Microbiota-dependent signaling: Commensal-derived signals condition epithelial and innate cells to maintain a balanced, hyporesponsive but alert state.
How are gut homing properties imprinted in intestinal lymphocytes?
Site of imprinting: Dendritic cells in Peyer’s patches and mesenteric lymph nodes metabolize vitamin A into retinoic acid, which acts on activated T and B cells.
Homing receptors induced: Retinoic acid and local cytokines induce expression of integrin α4β7 and chemokine receptor CCR9 (and CCR10), directing lymphocyte migration to intestinal lamina propria and epithelium.
Explain how IgA is produced in the gut.
Induction sites: Peyer’s patches, isolated lymphoid follicles, and mesenteric lymph nodes initiate IgA class switching in B cells.
T cell–dependent pathway: Tfh cells provide CD40L and cytokines (notably TGF‑β1, plus IL‑21 and others), driving class-switch recombination to IgA and formation of high-affinity, somatically mutated IgA.
T cell–independent pathway: Microbial products and innate signals (e.g., BAFF, APRIL) stimulate IgA switching outside classical follicles, generating more polyreactive IgA.
Effector cells: Switched B cells home to lamina propria and differentiate into IgA‑secreting plasma cells.
There are antibodies present in the gut lumen, despite being produced in the lamina propria (on the other
side of the epithelial layer). How is this possible?
Polymeric IgA production: Lamina propria plasma cells secrete dimeric IgA bound by the J chain.

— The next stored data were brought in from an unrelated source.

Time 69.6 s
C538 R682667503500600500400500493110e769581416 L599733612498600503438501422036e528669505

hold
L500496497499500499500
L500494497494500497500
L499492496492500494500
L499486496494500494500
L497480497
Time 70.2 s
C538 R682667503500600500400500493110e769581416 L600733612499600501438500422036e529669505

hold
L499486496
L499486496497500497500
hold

Transcytosis via pIgR: Epithelial cells express the polymeric immunoglobulin receptor (pIgR), which binds dimeric IgA basolaterally, transports it across the cell, and releases secretory IgA (sIgA) into the lumen with the attached secretory component that protects it from proteolysis.
Explain how gut homeostasis is maintained.

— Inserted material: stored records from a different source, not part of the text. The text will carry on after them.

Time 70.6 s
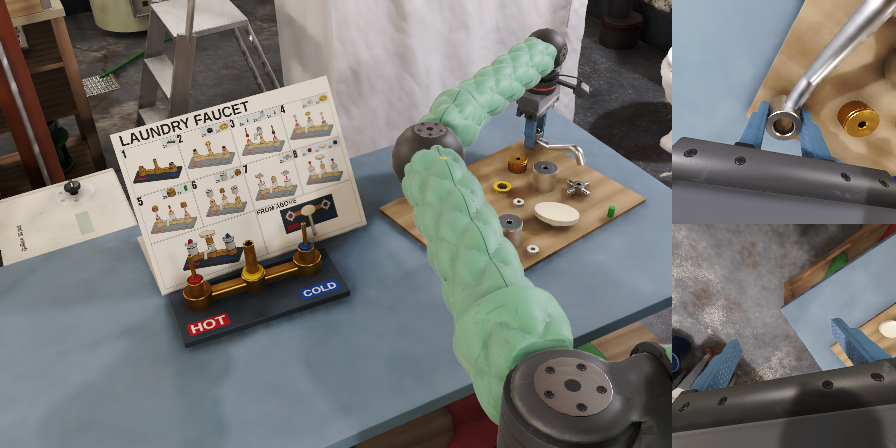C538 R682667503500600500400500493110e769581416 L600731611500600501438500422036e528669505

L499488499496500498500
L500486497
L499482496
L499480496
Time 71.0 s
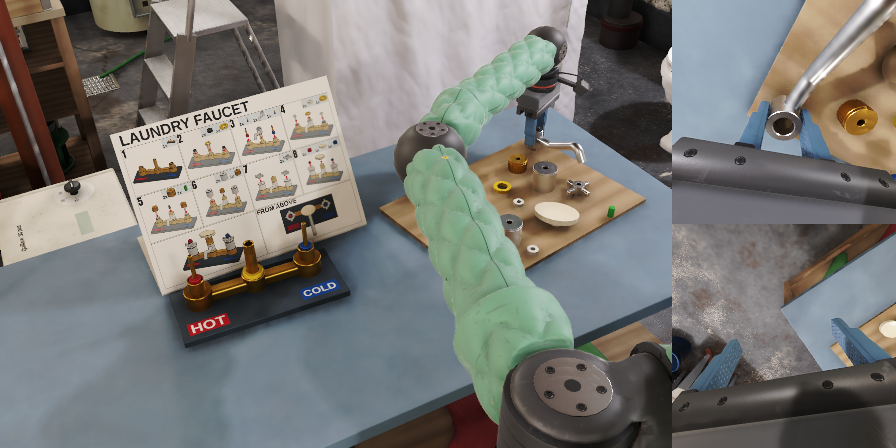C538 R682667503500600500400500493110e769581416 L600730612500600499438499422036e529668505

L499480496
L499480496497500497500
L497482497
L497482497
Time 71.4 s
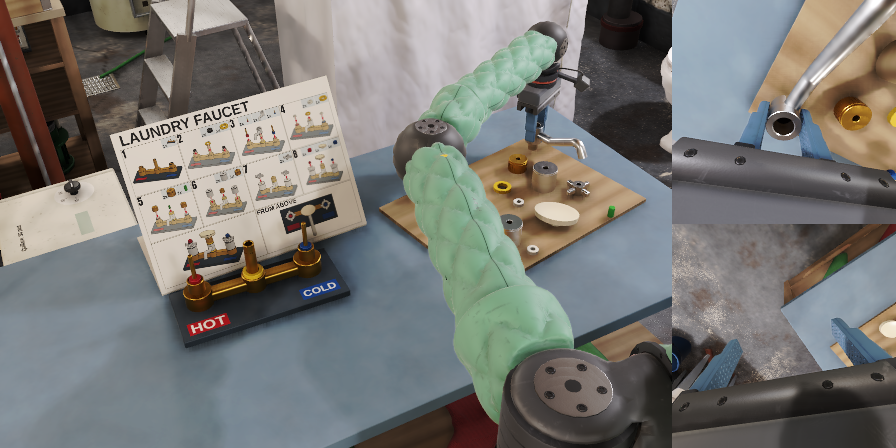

Physical and chemical barriers: Intact epithelium, mucus, and antimicrobial peptides limit microbial penetration while allowing nutrient absorption.
Immune tolerance to commensals and food: Tregs, tolerogenic DCs, and IgA responses promote non‑inflammatory containment of microbiota and food antigens (oral tolerance).
Balanced microbiota–host interactions: Commensals help educate the immune system, while IgA and innate effectors shape microbial composition to avoid overgrowth of pathobionts.
Explain the underlying basis of celiac disease as well as Inflammatory bowel disease.
Celiac disease:
In genetically susceptible individuals (HLA‑DQ2 or HLA‑DQ8), gluten‑derived gliadin peptides cross the epithelium, are deamidated by tissue transglutaminase (TG2), and presented by HLA‑DQ2/8 to CD4⁺ T cells.
This drives a Th1/Th17‑skewed response with IFN‑γ and other cytokines, activation of cytotoxic intraepithelial lymphocytes, anti‑TG2 and anti‑gliadin antibodies, and villous atrophy.
Inflammatory bowel disease (IBD: Crohn’s disease and ulcerative colitis):
Caused by a dysregulated immune response to intestinal microbiota in genetically susceptible hosts, involving defects in barrier function, innate sensing, autophagy, and regulatory pathways.
Excessive activation of effector T cells (e.g., Th1/Th17 in Crohn’s), impaired Paneth cell function, and altered microbiota composition contribute to chronic mucosal inflammation and tissue damage.
Which are the requirements for memory T cell survival?
IL-7 acts as the primary homeostatic cytokine for both CD4⁺ and CD8⁺ memory T cells, driving survival and slow proliferation; IL-15 provides complementary support, especially for CD8⁺ subsets.